Tip: You can copy the code and run it in your preferred Python development environment - for example Visual Studio Code. You will need to create environment variables for your Azure Language endpoint and key; which you can find in the code sample window.

Summary

In this exercise, you explored how to use a generative AI model and the Azure Language tool in Foundry to analyze text. In many scenarios, the native language capabilities of a generative AI model provide all the natural language processing functionality you need. For more specialized scenarios, the Azure Language tool provides a dedicated service for NLP tasks.

Ask Anton
Anton avatar.
If you have questions about some of the topics covered in this exercise, Ask Anton is a generative AI-based agent that you can ask about AI concepts and Microsoft Foundry. Open the app at https://aka.ms/azk-anton and use the Configure button to enter your Foundry project and model details.

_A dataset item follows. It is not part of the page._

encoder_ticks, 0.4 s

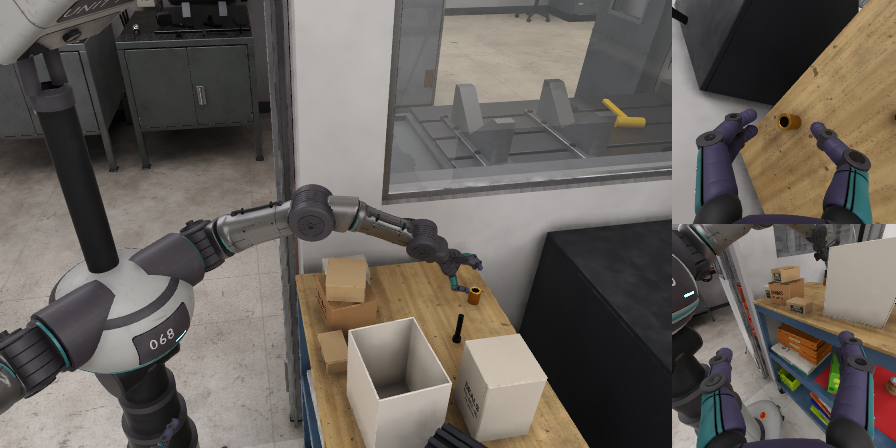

Ask Anton is not a supported Microsoft product or a component of Microsoft Learn or AI Skills Navigator. Just an example of an AI agent for you to explore as you learn about what’s possible with AI.

If you do check out Ask Anton, we’d love you to tell us about your experience!

Clean up

If you have finished exploring Microsoft Foundry, delete any resources that you no longer need. This avoids accruing any unnecessary costs.

  1. Open the Azure portal at https://portal.azure.com and select the resource group that contains the resources you created.
  2. Select Delete resource group and then enter the resource group name to confirm. The resource group is then deleted.